Historic house in Wisconsin, United States

The Jacob Regez Sr. House is a historic house built in 1901 by an important local cheesemaker in Monroe, Wisconsin, United States. It was added to the National Register of Historic Places on January 17, 1980.

==Description and history==
Jacob Regez was born in 1849 in the Canton of Bern, Switzerland. His father made cheese, and Jacob learned cheesemaking at a factory scale. In 1872 he emigrated and in 1875 set up a cheesemaking business in Monroe. Soon he had an interest in twenty local cheese factories and operated the large Legler Cheese Factory. Later he was involved in the Monroe Milk Condensing Company.

In 1884 Regez had a Queen Anne-styled house built on the site of the current house, but it was hit by lightning and burned in 1901. Within a week of the fire, Regez hired Fridolin Heer & Son, Swiss architects of Dubuque, to design a replacement.
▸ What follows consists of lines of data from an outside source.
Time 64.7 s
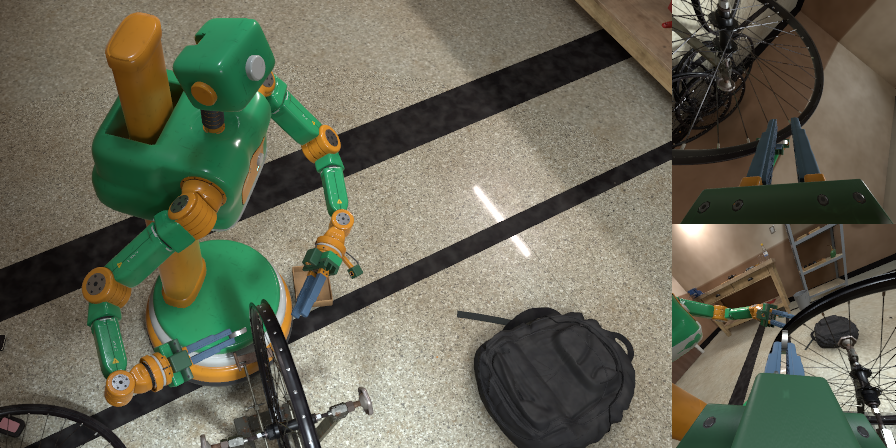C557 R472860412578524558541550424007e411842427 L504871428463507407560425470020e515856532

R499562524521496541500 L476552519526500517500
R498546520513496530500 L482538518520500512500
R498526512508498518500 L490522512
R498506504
It was finished within six months.

The 1901 house sits on the same limestone foundation as the 1884 house, but the frame structure is a different Queen Anne style design, 2.5 stories with bay windows, broad eaves, pedimented dormers, and a complex roof. On the southeast corner is a large one-story round veranda with its roof supported by seven Doric columns. The walls are clad in narrow clapboard, with bands of sawtooth shingles. Inside are parquet floors, a built-in china cabinet, a tiled fireplace, a mural, stenciling, and an ornate main staircase.

The NRHP considers the house significant as one of the finest historic houses in Monroe, and as an intact example of late Queen Anne architecture. Regez himself was "one of the dominant figures in the development of Monroe's Swiss cheese industry." And the design is an important work of Fridolin Heer. The house has also been listed on the Wisconsin State Register of Historic Places and designated a Monroe Landmark.